TRIBUNNEWS.COM, JAKARTA - Komisi I DPR membantah adanya dugaan maladministrasi seleksi pemilihan calon anggota Komisi Penyiaran Indonesia (KPI) Pusat periode 2019-2022.
Wakil Ketua Komisi I DPR, Satya Widya Yudha mengatakan laporan dugaan maladministrasi dari Ombudsman tidak bisa dijadikan acuan hukum yang kuat.
Dia menyebut dugaan itu hanya didasari keobocoran nama-nama calon anggota KPI lewat grup media sosial.
Sehingga tidak dapat dijadikan sebagai bukti-bukti administrasi, sebagaimana yang telah diatur apabila ada pelanggaran.
"Sebetulnya Ombudsman setelah melakukan evaluasi yang saya dengar, ternyata tidak ada hal yang menyimpang tidak ada proses yang ditutup-tutupi ya apalagi Ombudsman sendiri waktu itu mengaku bahwa temuannya berdasarkan pemberitaan di whatsapp grup," katanya di Kompleks Parlemen, Senayan, Jakarta, Selasa (9/7/2019).
"Jadi kan tidak bisa dijadikan acuan. Jadi kan kita selalu mengacu kepada bukti-bukti administrasi apabila ada pelanggaran, pasti akan kita perbaiki atau kita declare kepada Ombudsman. Jadi Whatsapp Grup tidak bisa dijadikan acuan hukum," imbuhnya.
Baca: Meski Diduga Ada Maladministrasi, DPR Tetap Lanjutkan Fit and Proper Test Calon Anggota KPI
Ia pun menepis kebocoran nama-nama itu, berasal dari pansel ataupun DPR.
Ia menjelaskan, bila kebocoran yang dapat diproses hanyalah kebocoran resmi yang mencantumkan nomor kop surat lengkap.
Ia meminta Ombudsman untuk lebih berhati-hati dalam memverifikasi temuan, terlebih temuan tersebut hanya berasal dari grup media sosial.
"Itu kan bukan datang dari kita (kebocoran), kan susah. Jadi sebetulnya bukan kebocoran, kalau dikatakan kebocoran resmi itu apabila atau surat resmi bernomor difoto dan langsung di distribusikan ke whatsapp grup itu pun nanti Ombudsman masih memverifikasi betul atau tidak surat nomor sekian. Ini cuma nama beredar dalam whatsapp dan dianggap sebagai temuan," jelasnya.

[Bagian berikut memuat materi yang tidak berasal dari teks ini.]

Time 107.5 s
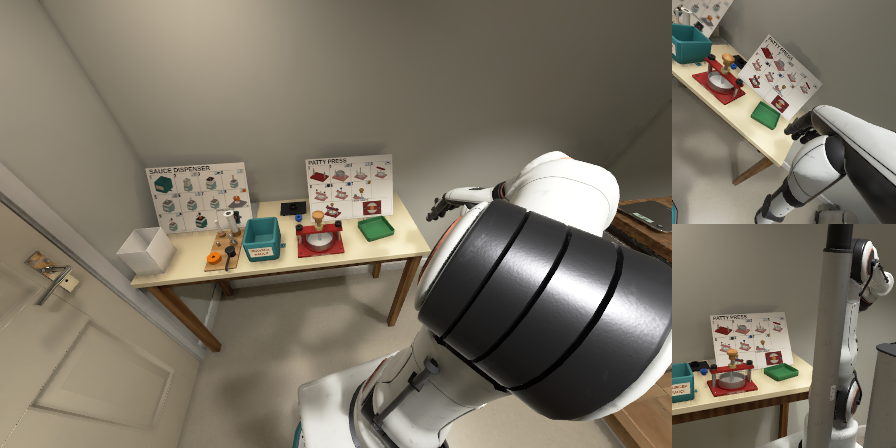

"Kita juga mengimbau kepada ombudsman untuk berhati-hati, karena kalau acuannya whatsapp grup hari ini menurut saya menjadi hal yang tidak bisa dilakukan," sambungnya.
Satya menambahkan, dalam gelar uji fit and proper, 34 nama calon anggota komisioner KPI Pusat, akan menjalaninya di DPR hingga 10 Juli besok.

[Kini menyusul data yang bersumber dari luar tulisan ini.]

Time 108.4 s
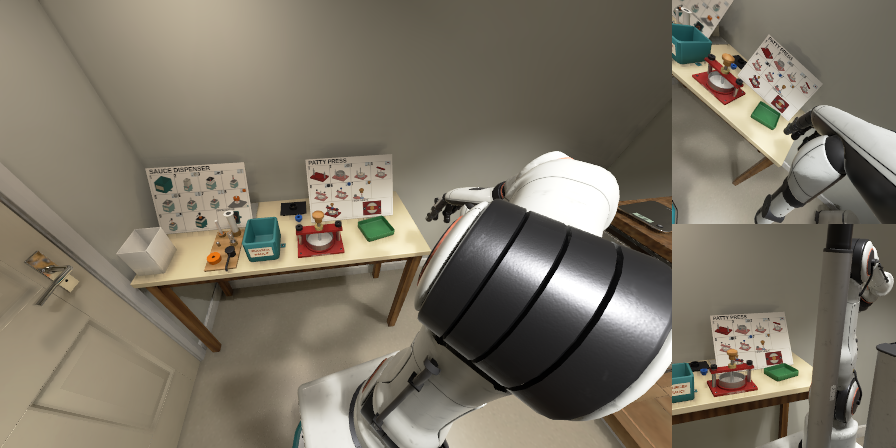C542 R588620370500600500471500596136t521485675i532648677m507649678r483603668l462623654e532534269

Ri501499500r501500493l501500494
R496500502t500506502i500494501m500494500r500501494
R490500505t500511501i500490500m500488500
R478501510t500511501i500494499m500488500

Ia merinci, 27 nama calon berasal dari hasil seleksi pansel, dan sisanya 7 nama berasal dari calon inkumben yang maju lagi di periode 2019-2022, lantaran belum dua kali menjabat sebagai komisioner KPI.
"Semua ada acuannya. Ada 27 ya kan, kenapa kita tambah menjadi 7 itu, karena peraturan KPI meminta bahwa incumbent tidak perlu melakukan proses administrasi tetapi bisa dicalonkan kembali, apabila masih belum dua kali maka kita tambah yang 7 itu khusus incumbent.

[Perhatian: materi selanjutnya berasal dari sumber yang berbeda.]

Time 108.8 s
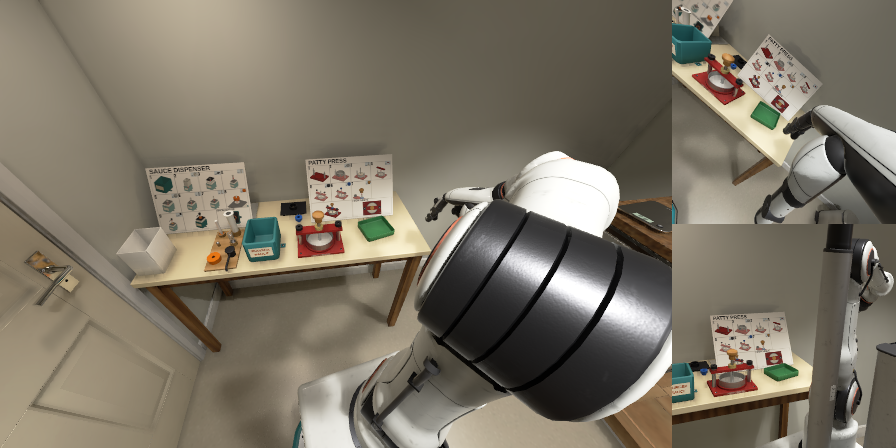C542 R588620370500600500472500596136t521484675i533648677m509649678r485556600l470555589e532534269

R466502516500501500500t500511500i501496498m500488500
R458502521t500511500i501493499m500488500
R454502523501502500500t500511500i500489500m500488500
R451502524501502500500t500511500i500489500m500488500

Kemudian 27 hasil dari pada pansel, dijumlah 34 kemudian kita tes ramai-ramai kan begitu," tandasnya.
Sebelumnya, Ombudsman RI mendatangi Komisi I DPR, untuk menyampaikan dugaan pelanggaran maladministrasi dalam proses seleksi calon anggota Komisi Penyiaran Indonesia (KPI) Pusat periode 2019-2022.
Anggota Ombudsman RI, Adrianus Meliala mengungkapkan pihaknya mendapat laporan dari masyarakat terkait dugaan kejanggalan hilangnya nama salah seorang calon anggota KPI dalam proses seleksi.
"Kami mendapat laporan dari masyarakat khususnya dalam hal ini adalah orang yang calon komisioner KPI yang namanya muncul dalam list dalam daftar 27 nama, tapi kemudian tidak muncul dalam daftar 34 nama," katanya ditemui di Gedung Nusantara II DPR RI, Senayan, Jakarta, Senin (8/7).